Ya al interior del Senado, se le acercó Lucio Tilio Címber, un político y antiguo militar que había servido a las órdenes de Julio César, quien le solicitó indulgencia para hacer regresar del exilio a su hermano. Mientras el gobernante lo escuchaba, una multitud de senadores -los conjurados- comenzaron a acercársele para presionar a que diera curso a la petición. Entre ellos, Publio Servilio Casca.
Una vez que Casca se situó a un costado de César, estuvieron listos para actuar. “De pronto, Címber agarró la toga de Julio César y tiró de ella. Era la señal esperada. Casca sacó su daga y le asestó la primera puñalada. Nuestro protagonista se volvió y pronunció algo como: ‘¡Maldito Casca, esto es un acto de violencia!”.
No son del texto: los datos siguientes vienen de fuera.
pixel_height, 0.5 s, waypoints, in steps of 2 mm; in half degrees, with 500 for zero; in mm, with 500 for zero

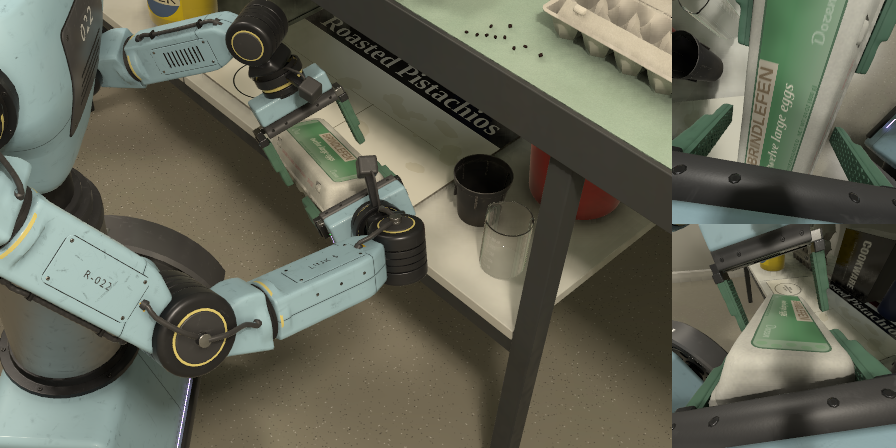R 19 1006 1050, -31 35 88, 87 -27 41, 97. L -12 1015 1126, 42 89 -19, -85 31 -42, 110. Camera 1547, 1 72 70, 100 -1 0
Y acto seguido, y mientras forcejeaba con Casca, se lanzaron el resto de los conjurados para apuñalar decididamente a su presa. Según Novillo López, fueron 23 puñaladas en total de las que sólo la segunda fue la verdaderamente mortal. En el relato de historiador Suetonio, César empleó su propio estilete, o sea, el punzón que se usaba para escribir, como arma para clavársela a Casca.
Es el mismo historiador romano quien da cuenta de las que se cree, fueron las últimas palabras de César antes de desafallecer. “Suetonio defiende que, cuando vio a Marco Junio Bruto, detuvo sus intentos de escapar de la matanza y pronunció sus últimas palabras: ‘Tú también, hijo’”.
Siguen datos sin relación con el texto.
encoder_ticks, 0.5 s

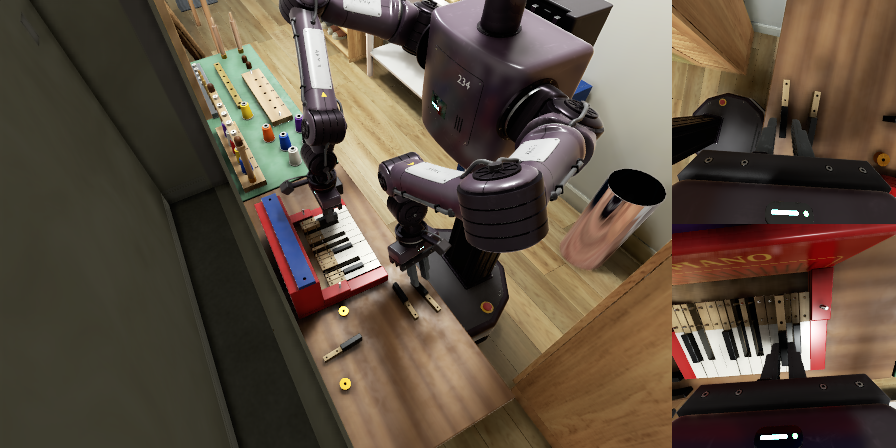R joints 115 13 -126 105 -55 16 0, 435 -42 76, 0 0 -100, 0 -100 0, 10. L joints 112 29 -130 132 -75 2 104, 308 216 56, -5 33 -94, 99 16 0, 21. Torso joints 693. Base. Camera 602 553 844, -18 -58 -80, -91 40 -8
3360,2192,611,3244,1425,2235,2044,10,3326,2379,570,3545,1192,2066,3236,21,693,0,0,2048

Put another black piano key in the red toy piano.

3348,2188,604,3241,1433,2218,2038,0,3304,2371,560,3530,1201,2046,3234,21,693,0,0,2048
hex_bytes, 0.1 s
A punto de morir, César intentó controlar el momento en que llegaría la muerte a buscarlo. “Seguidamente, el dictador se envolvió la cabeza con la toga y estiró al mismo tiempo los pliegues hacia abajo con su mano izquierda para cubrir la parte inferior de su cuerpo al caer. Cuando expiró, los conjurados huyeron dejando el cuerpo del difunto yacer en el suelo”. Luego, unos esclavos llevaron el cuerpo exánime a su casa. Tenía 55 años.
“La muerte de Julio César representa el último acto de un drama iniciado varios años atrás. Fueron sus pretensiones autocráticas y las continuas transformaciones de los fundamentos republicanos lo que provocó una conspiración con deseos de restaurar la tradicional constitución republicana”, señala Novillo López. Pero la paz, tan ansiada, no llegó con la muerte del patricio.
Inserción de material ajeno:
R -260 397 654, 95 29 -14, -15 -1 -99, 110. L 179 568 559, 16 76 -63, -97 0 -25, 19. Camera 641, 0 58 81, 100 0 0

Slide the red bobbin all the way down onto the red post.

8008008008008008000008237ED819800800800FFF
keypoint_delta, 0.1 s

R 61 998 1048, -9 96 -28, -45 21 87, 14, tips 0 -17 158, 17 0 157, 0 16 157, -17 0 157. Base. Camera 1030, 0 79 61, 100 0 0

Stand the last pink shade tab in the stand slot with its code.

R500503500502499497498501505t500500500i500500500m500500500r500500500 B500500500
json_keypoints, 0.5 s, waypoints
“El cesaricidio, el atentado más famoso de todos los tiempos, en vez de propiciar la restauración de la antigua legalidad republicana, trajo consigo un paréntesis de persecuciones y cruentas guerras civiles entre las personalidades más relevantes del momento. Dicho de otro modo, el cesaricidio no resolvió la crisis de la República, sino que, por el contrario, la acentuó aún más”. Se formó un triunvirato que reunió a Marco Antonio, Octavio (sobrino de César, a quien el mismo lo había nombrado como heredero) y Lépido, y tras una guerra civil, fue Octavio quien se hizo nombrar como Augusto y se convirtió en el primer emperador romano.